LLM evaluation and guardrails
Prosody Judge
An eight-rubric LLM-as-a-judge pipeline with async batching, multi-run self-consistency, structured outputs, uncertainty flags, checkpoints, and spend limits.
actual recorded API cost
8 rubrics × 3 self-consistency runs
generic AI sample vs human sample in smoke calibration
Architecture
System path
- 01Lyrics + process trace
- 028 independent rubrics
- 033 judge runs per dimension
- 04Mean · stdev · consensus
- 05JSON signal + review flags
Problem
A single LLM score looks precise while hiding prompt sensitivity and judge variance. Prosody Judge evaluates generated lyrics and their attached process traces for a future training loop, but it must surface uncertainty instead of converting taste into fake ground truth.

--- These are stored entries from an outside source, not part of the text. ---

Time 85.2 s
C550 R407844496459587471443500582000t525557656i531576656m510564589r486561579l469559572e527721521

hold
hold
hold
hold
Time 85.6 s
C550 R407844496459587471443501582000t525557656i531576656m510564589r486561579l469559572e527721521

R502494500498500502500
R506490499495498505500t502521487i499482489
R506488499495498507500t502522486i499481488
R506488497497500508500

Hardest decision: pay for repeated judgments
One judge call per rubric was cheap and unstable. The current pipeline runs every dimension three times at temperature 0.7, then records the mean, standard deviation, raw runs, and a consensus flag. That triples judge spend, but gives downstream code a reason to route disagreement cases to humans.

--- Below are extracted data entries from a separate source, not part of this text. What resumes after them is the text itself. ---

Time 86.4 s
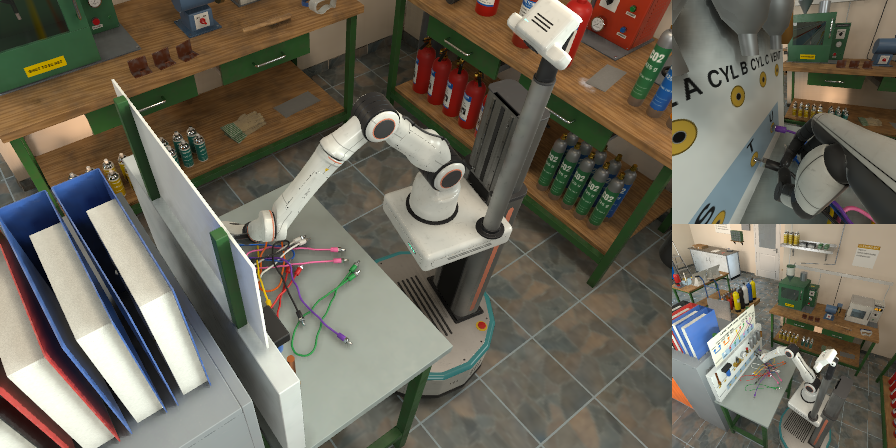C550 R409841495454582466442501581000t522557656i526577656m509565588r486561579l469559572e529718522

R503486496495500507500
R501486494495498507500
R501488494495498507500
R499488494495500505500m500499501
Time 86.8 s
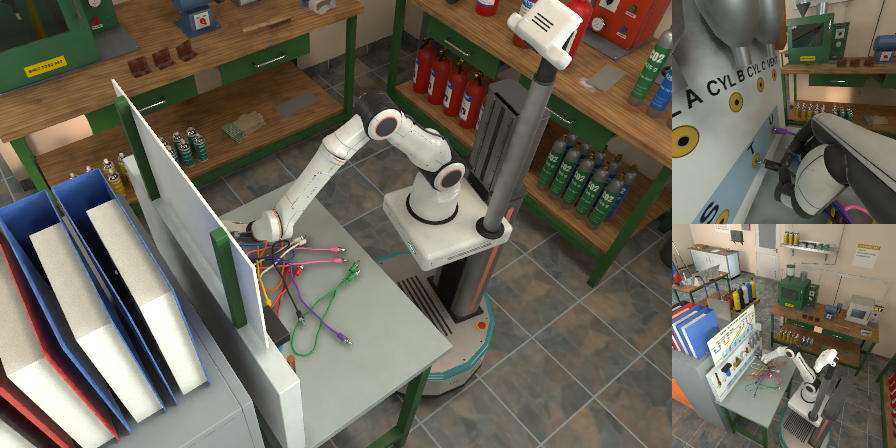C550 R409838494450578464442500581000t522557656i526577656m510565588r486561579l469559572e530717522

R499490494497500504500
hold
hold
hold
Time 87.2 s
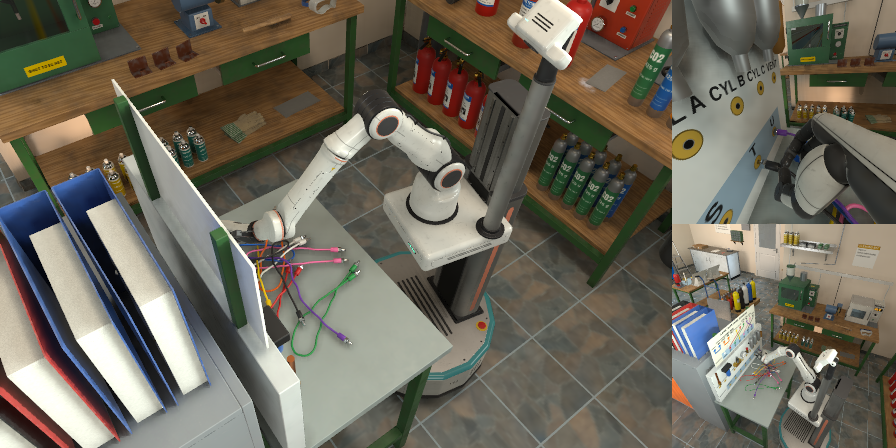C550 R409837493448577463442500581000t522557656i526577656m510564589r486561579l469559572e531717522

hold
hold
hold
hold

scores = await asyncio.gather(*[
judge_dimension(item, rubric) for _ in range(3)
])
result = {
"mean": statistics.mean(scores),
"stdev": statistics.stdev(scores),
"consensus": max(scores) - min(scores) <= 2,
}
Measured results
The checked-in four-item calibration cost $0.067. In that smoke set, the judge assigned authenticity 8.7 to a human lyric and 2.0 to a deliberately generic AI sample. This proves the pipeline and a coarse sanity check; it does not prove human correlation. The repository says so directly and defines the next gate as at least 100 blinded pairwise human ratings.
Failure recovery and observability
Async calls are concurrency-bounded. Batch evaluation records per-item failures without discarding successful results. The process-judging path appends JSONL checkpoints, skips completed record IDs on resume, and checks a caller-supplied USD budget between chunks. Each output records model, run count, timestamp, cost, and rubric-level reasoning.
What I would change at scale
Before using scores for GRPO rewards or preference data, I would measure agreement against human raters, version every rubric and model identifier, and monitor score-distribution drift. The current result is an instrument under calibration, not an oracle.